Visualizing interdependencies#

The btjenesten.gpr prediction is always single valued, meaning that it takes in a \(N\)-dimensional vector and returns a scalar number. Such multivariate functions are difficult to visualize, since they are essentially densities in \(N\)-dimensional space. We can, however, allow only some few variables to vary, and leave the remaining fixed, and in this way display cross-sections of densities in lower dimensions.

Below, we extract two-dimensional cross-sections (surfaces) from the regressor-predictions, in order to get more information on the area around the measurements.

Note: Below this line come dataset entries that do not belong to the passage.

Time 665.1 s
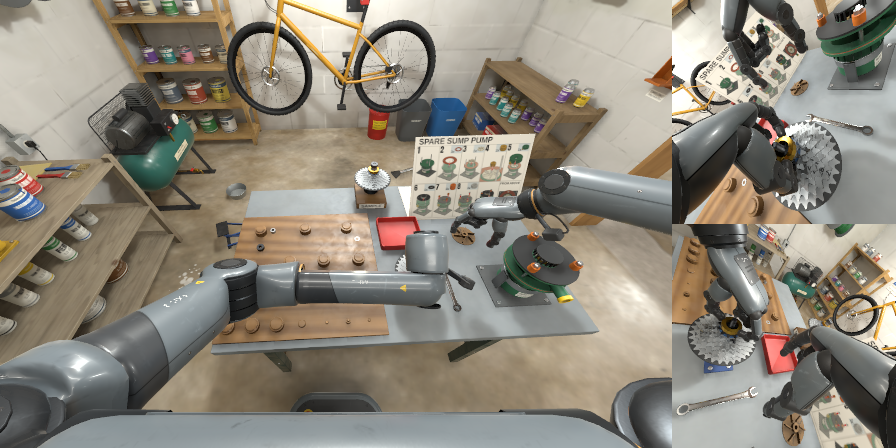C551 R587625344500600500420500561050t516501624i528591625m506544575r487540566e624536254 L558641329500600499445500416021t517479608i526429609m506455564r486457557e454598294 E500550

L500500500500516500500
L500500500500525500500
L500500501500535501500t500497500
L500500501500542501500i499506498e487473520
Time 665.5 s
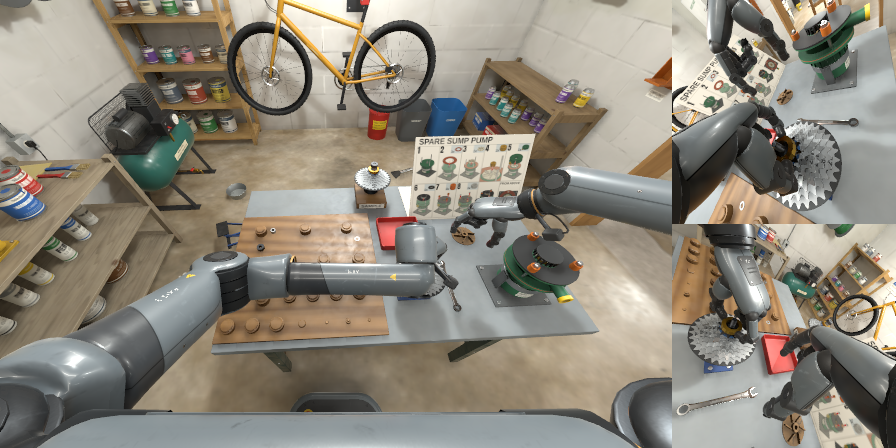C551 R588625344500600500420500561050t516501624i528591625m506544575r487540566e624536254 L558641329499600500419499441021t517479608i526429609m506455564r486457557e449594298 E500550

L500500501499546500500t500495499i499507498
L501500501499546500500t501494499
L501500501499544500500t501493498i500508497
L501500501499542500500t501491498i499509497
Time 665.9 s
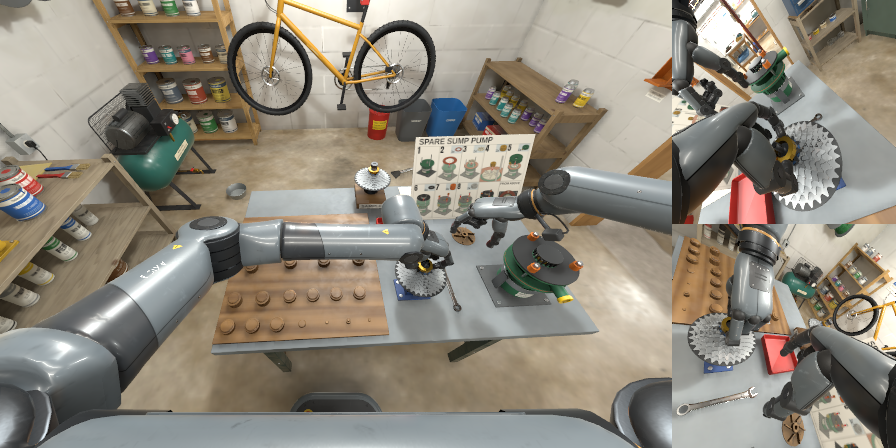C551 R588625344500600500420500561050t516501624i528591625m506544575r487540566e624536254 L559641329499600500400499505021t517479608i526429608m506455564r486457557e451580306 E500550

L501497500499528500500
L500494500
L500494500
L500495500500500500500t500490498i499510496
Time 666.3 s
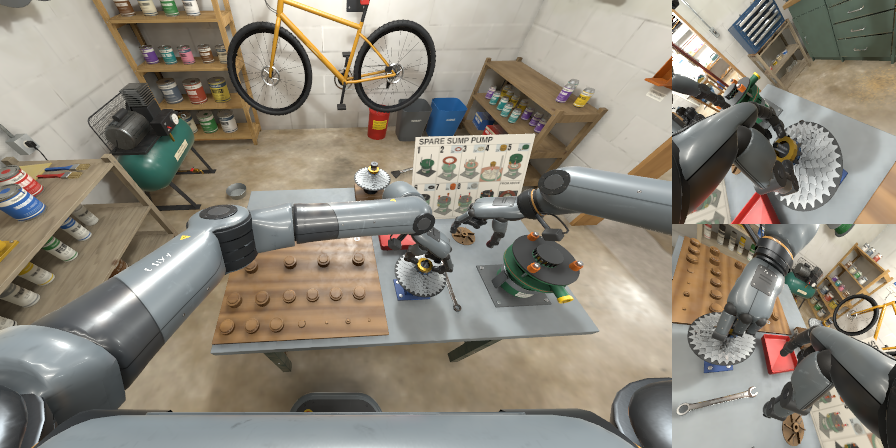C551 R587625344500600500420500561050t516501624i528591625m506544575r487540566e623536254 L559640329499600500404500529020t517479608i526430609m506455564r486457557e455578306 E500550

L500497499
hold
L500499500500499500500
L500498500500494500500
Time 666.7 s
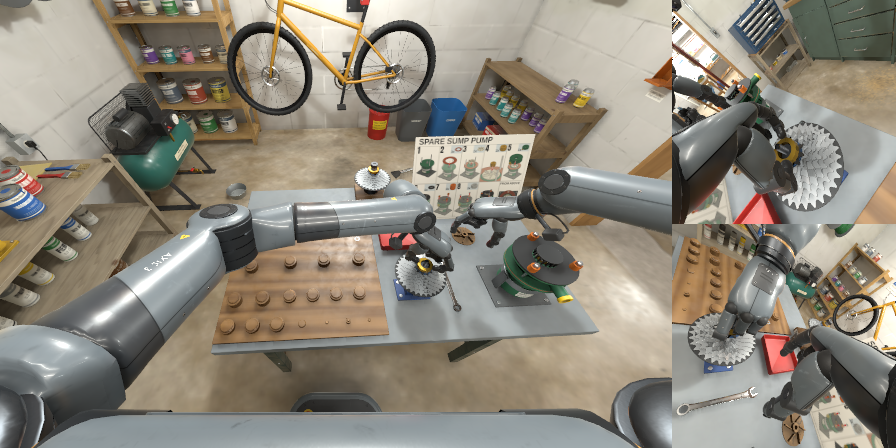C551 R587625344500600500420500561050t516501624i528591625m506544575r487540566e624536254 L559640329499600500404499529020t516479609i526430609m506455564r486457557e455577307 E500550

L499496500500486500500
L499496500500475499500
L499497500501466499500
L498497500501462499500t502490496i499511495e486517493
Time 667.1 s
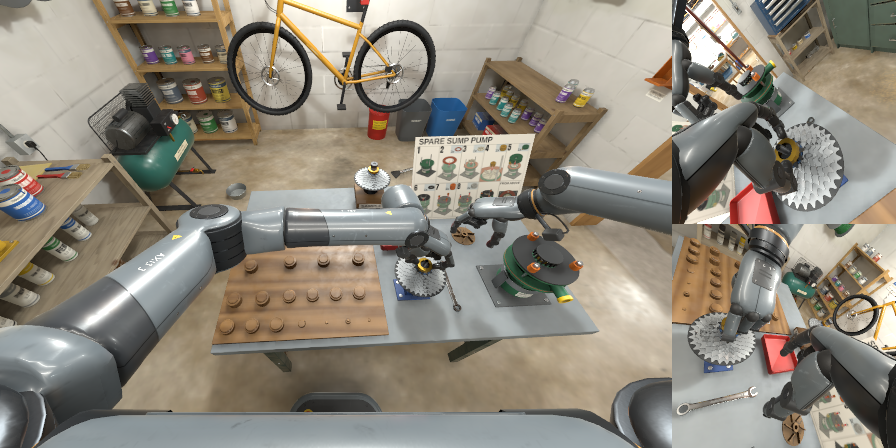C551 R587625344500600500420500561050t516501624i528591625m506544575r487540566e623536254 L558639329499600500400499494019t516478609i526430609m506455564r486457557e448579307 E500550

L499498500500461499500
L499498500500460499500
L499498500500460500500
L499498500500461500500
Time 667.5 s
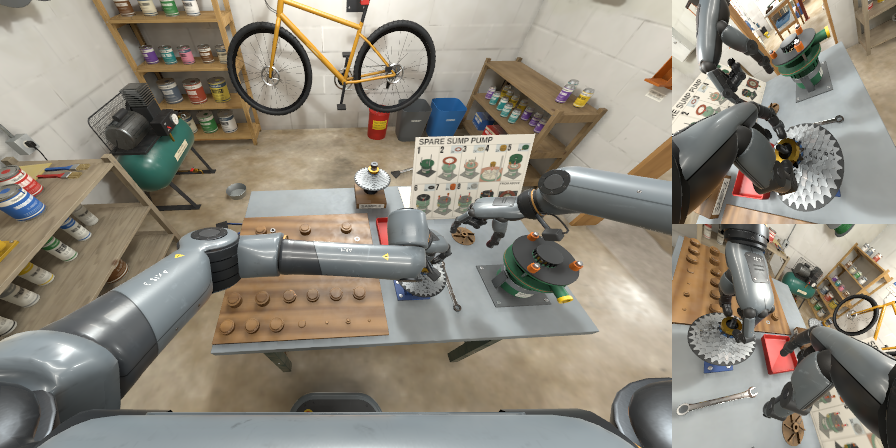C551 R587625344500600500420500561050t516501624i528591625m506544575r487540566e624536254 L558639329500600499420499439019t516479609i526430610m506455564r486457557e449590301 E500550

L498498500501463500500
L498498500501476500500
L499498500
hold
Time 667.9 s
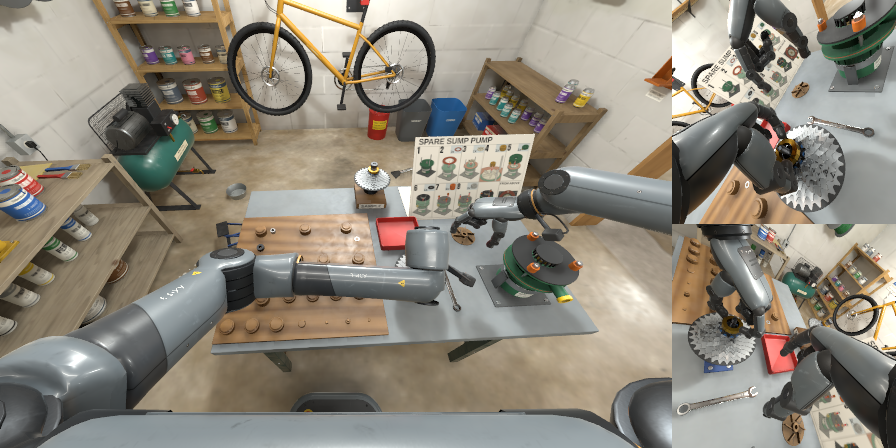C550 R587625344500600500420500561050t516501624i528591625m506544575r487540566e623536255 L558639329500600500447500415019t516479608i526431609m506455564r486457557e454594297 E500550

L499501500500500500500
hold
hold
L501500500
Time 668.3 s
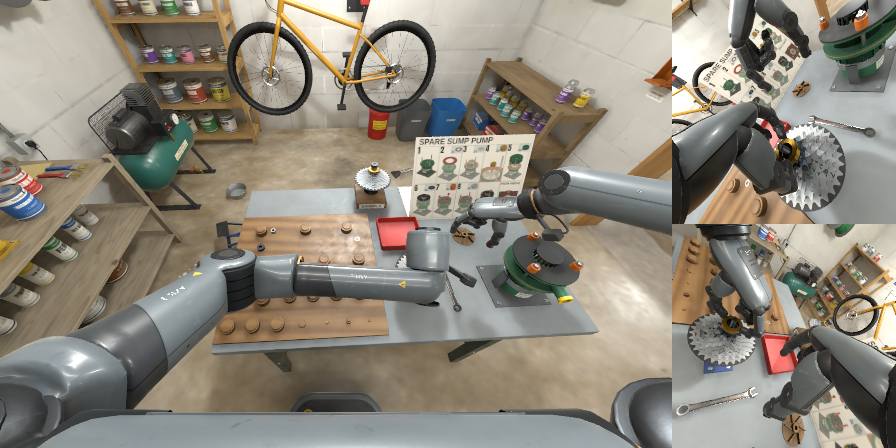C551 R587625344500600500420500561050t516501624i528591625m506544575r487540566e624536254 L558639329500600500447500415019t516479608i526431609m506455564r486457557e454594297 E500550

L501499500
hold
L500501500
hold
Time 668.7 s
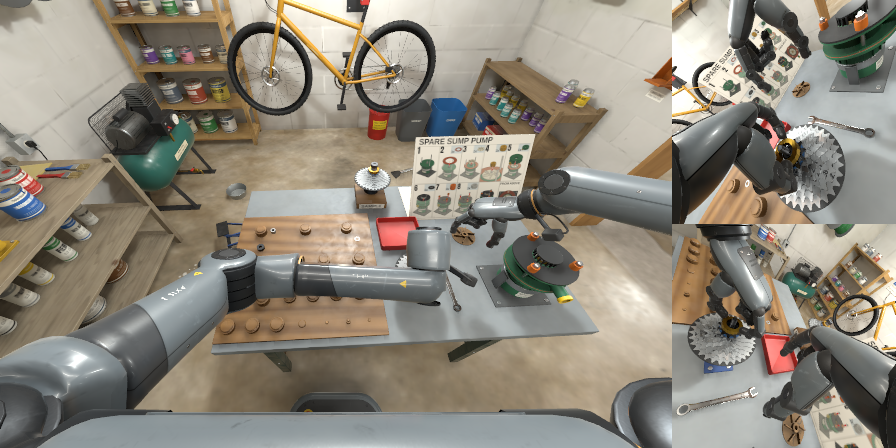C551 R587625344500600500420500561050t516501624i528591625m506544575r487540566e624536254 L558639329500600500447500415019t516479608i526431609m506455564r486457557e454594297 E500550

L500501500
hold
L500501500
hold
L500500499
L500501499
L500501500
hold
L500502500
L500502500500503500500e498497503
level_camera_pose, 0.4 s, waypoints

S = ("MgSO4 content", "Acetonitril Ratio", "HCl volume")

for i in range(3):
    for j in range(i+1, 3):

        x,y = bt.analysis.data_projection(regressor, axes = [i,j], center = new_x_)#np.array([new_measurements[-1]]))
        
        plt.figure(figsize =(6,5))
        plt.title(f"{S[j]} plotted against {S[i]}, where i= {i} & j= {j}")
        plt.xlabel(S[i])
        plt.ylabel(S[j])
        plt.contourf(x[0], x[1], y)
        plt.colorbar()
        plt.show()

Discussion 5

  • How to we determine where to start the measurements?

  • Why can’t the computer tell us where to start out?

  • What happens when a non optimal starting point is chosen?

  • What determines the minimal amount of starting measurements? Think: what would the regressor look like if one starting measurement was used vs two vs three?

"""
Answers: 

"""

Final preparations for the lab#

Okay, now that we have completed this module, propose where our initial measurements should be in the lab 4.

Discussion 6

  • Which levels should each dimension have in your opinion?

  • Can this information from last year’s box behnken excercise be used as a starting point (training data) for the new regressor? Why/why not? Hint: Remember why taking measurements over several days is often not recommended.

  • What is the desired amount of measurements that should be necessary to find the maxima?

  • Extra: How would you set up this experiment? Think about time constraints, how errors can propagate (how to dix that), load on the user and how to store your analyte solutions.